Lichenaula selenophora

Scientific classification
- Domain: Eukaryota
- Kingdom: Animalia
- Phylum: Arthropoda
- Class: Insecta
- Order: Lepidoptera
- Family: Xyloryctidae
- Genus: Lichenaula
- Species: L. selenophora
- Binomial name: Lichenaula selenophora Lower, 1892

= Lichenaula selenophora =

- Authority: Lower, 1892

Species of moth

Lichenaula selenophora is a moth in the family Xyloryctidae. It was described by Oswald Bertram Lower in 1892. It is found in Australia, where it has been recorded from New South Wales and Queensland.

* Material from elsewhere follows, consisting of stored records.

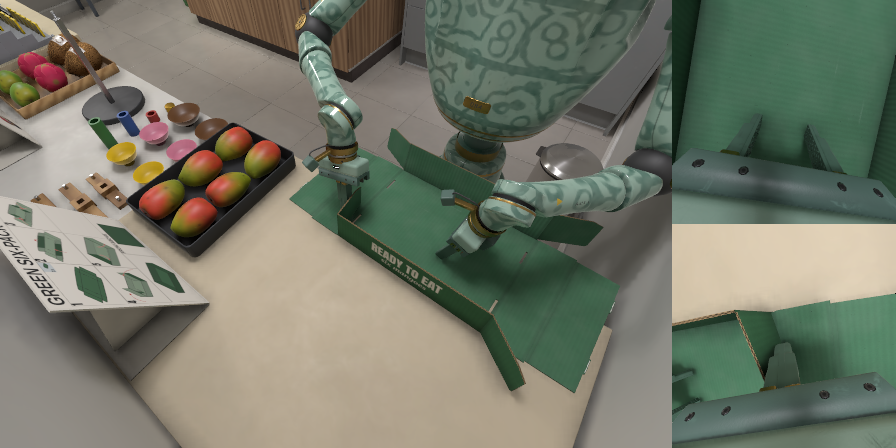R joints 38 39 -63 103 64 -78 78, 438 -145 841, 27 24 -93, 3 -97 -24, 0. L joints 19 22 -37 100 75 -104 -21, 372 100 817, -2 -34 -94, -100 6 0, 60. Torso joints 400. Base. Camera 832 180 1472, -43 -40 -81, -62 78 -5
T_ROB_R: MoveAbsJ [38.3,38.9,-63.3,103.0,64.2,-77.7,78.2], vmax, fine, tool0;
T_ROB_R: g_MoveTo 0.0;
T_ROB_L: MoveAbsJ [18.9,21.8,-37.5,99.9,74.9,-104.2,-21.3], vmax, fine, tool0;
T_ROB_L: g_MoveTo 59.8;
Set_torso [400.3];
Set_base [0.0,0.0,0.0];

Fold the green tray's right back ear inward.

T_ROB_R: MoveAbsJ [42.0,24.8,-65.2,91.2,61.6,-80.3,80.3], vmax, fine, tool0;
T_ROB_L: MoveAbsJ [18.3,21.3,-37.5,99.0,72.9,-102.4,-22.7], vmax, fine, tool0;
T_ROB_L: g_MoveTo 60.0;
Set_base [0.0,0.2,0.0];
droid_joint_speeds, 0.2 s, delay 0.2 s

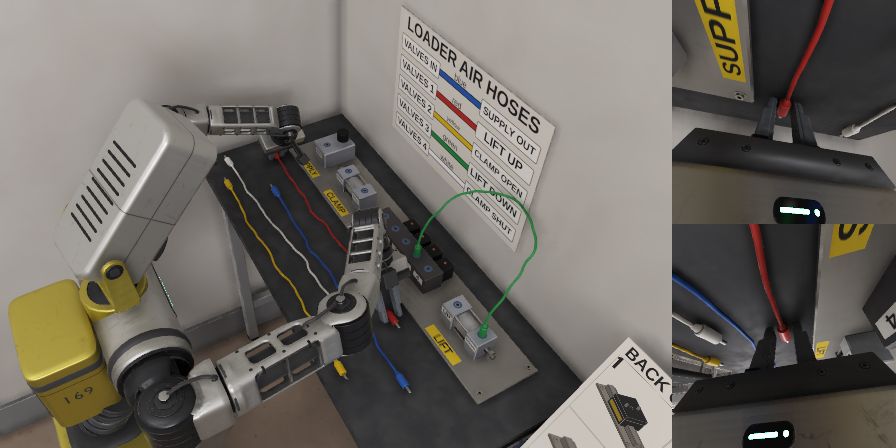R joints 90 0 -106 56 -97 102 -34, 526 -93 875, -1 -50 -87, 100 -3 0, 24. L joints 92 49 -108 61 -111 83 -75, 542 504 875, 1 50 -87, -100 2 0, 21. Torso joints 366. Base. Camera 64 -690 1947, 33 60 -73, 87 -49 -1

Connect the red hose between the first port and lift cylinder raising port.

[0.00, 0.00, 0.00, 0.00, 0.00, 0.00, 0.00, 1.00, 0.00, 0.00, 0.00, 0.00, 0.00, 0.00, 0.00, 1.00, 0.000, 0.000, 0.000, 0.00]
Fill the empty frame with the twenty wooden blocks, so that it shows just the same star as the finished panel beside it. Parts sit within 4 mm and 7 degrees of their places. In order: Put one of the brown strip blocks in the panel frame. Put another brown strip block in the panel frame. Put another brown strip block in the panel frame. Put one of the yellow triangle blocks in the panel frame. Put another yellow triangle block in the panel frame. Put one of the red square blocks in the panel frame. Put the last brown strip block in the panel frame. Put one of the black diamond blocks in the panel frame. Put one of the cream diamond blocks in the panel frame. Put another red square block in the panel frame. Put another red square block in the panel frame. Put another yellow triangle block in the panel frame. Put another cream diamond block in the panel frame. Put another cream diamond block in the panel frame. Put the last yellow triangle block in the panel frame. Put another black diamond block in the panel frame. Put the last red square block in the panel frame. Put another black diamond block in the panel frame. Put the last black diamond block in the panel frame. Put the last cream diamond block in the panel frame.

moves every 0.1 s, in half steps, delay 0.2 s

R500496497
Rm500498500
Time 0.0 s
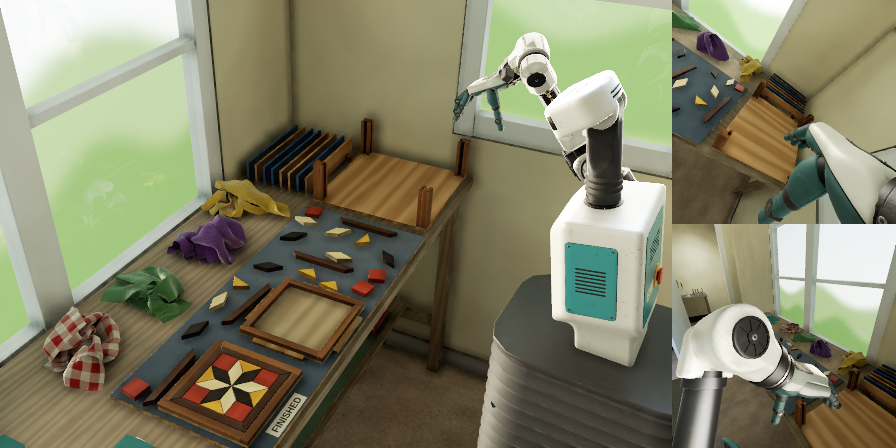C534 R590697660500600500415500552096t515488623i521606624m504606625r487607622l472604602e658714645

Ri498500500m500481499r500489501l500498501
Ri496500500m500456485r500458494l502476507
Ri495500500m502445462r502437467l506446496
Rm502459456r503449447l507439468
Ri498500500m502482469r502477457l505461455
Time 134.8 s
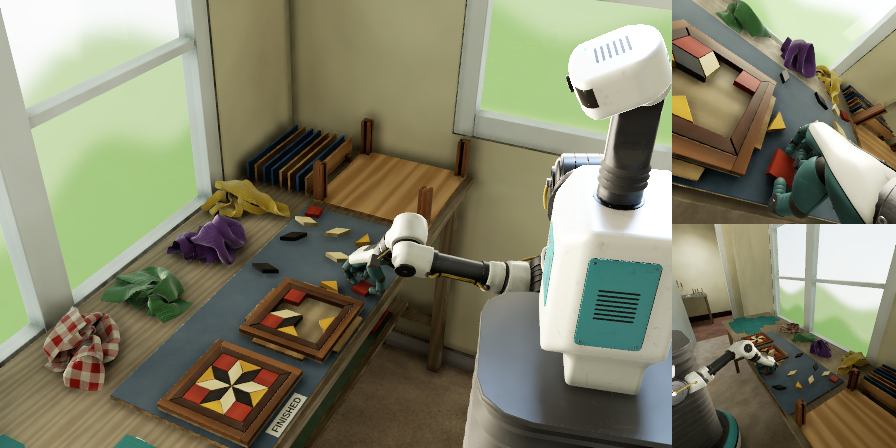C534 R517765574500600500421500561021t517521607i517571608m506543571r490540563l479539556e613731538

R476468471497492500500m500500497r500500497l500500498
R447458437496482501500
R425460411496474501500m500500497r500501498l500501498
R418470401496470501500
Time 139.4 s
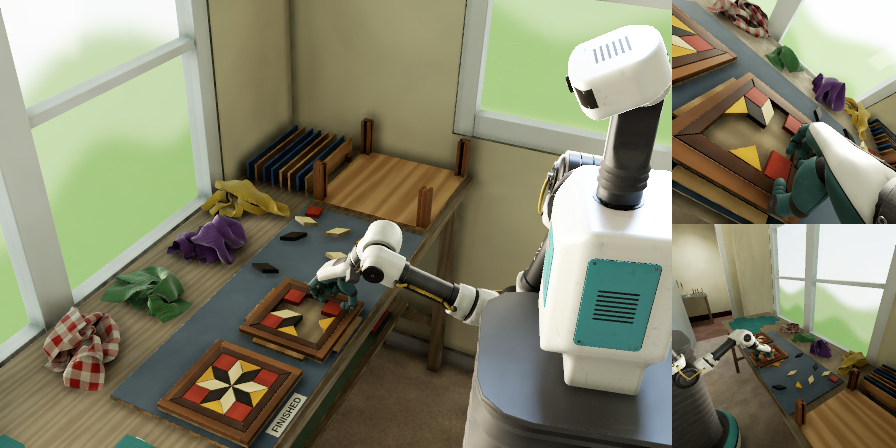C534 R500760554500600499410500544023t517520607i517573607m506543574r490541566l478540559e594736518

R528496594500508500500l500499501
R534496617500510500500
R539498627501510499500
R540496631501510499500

The wingspan is 25–28 mm. The forewings are ashy-grey whitish, irrorated (sprinkled) with black, the coalescence of which tends to form obscure markings, leaving the costal edge snow white, from near the base to near the apex. There is an irregular suffusion in the disc and a streak from the base angulated downwards towards the inner margin, but not touching it, at one-fifth then obscurely continued along the fold to beyond the middle. There is a moderate irregular suffused circle, the anterior edge more pronounced immediately above the anal angle, the enclosed space almost white. A whitish apical patch is obscurely continued along the hindmargin to the anal angle and there is a suffused blackish hind marginal line. The hindwings are grey whitish, slightly ochreous tinged, much lighter towards the base.